Ou seja, resta hoje um estrato em torno de um terço do eleitorado a ser disputado pelos que buscam se colocar como alternativa aos lulistas e bolsonaristas convictos.
Os números indicam uma consolidação das preferências imediatas pelos dois líderes políticos, em uma espécie de antecipação do segundo turno, que fica ainda mais notória quando levados em conta os patamares na pesquisa estimulada (com a exibição de nomes ao entrevistado).
Corroboram essa percepção os percentuais de nível de segurança sobre a escolha. Enquanto a maior parte dos eleitores de Lula (78%) e de Bolsonaro (80%) responde que está totalmente decidida a votar neles, a maioria dos que declaram voto na terceira via se diz disposta a rever a opção.

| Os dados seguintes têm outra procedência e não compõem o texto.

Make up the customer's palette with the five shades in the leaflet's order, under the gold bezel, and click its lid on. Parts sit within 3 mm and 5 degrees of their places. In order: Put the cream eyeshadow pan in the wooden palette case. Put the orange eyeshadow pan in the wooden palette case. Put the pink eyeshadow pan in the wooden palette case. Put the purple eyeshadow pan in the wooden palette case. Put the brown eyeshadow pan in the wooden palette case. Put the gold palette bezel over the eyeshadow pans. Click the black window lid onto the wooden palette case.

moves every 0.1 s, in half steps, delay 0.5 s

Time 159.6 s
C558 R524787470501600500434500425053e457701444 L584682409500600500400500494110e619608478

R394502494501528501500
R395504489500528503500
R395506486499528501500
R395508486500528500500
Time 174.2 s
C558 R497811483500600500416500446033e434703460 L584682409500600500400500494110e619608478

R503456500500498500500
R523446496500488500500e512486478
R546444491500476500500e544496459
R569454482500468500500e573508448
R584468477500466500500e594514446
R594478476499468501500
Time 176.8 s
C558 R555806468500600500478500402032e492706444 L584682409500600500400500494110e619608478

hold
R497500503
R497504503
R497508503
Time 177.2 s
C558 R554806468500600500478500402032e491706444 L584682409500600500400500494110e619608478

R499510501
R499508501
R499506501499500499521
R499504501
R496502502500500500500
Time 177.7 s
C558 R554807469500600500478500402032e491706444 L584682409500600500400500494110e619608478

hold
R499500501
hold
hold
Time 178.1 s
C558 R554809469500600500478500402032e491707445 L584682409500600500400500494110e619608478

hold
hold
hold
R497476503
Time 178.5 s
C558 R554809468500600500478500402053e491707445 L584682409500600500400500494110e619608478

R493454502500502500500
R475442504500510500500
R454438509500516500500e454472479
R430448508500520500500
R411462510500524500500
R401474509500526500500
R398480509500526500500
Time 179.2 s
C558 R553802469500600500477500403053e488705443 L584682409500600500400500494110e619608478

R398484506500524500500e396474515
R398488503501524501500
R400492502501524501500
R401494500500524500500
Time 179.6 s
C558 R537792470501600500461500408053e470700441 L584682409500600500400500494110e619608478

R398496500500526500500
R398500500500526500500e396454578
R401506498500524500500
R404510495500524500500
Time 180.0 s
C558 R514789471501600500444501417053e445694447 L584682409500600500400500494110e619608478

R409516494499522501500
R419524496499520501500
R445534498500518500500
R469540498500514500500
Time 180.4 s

Entre os simpatizantes de Moro, 63% afirmam que seu voto ainda pode mudar. Entre os de Ciro, são 72%. Já entre os que cogitam ir de Doria, o percentual dos que admitem rever a decisão chega a 76%.
Outro argumento de que entusiastas desse campo alternativo lançam mão —e que foi balançado pela pesquisa— é o de que o eleitorado médio ainda está afastado do debate sobre a corrida presidencial e que o desenrolar da campanha, com propagandas e debates, favorecerá mudanças de conjuntura.
Não é, contudo, o que mostra o Datafolha. Segundo o levantamento, 45% dos entrevistados dizem que seu interesse na eleição para presidente é grande. Para efeito de comparação, esse grupo correspondia a 35% em agosto em 2018, bem mais perto da data da ida às urnas, das quais Bolsonaro saiu vencedor.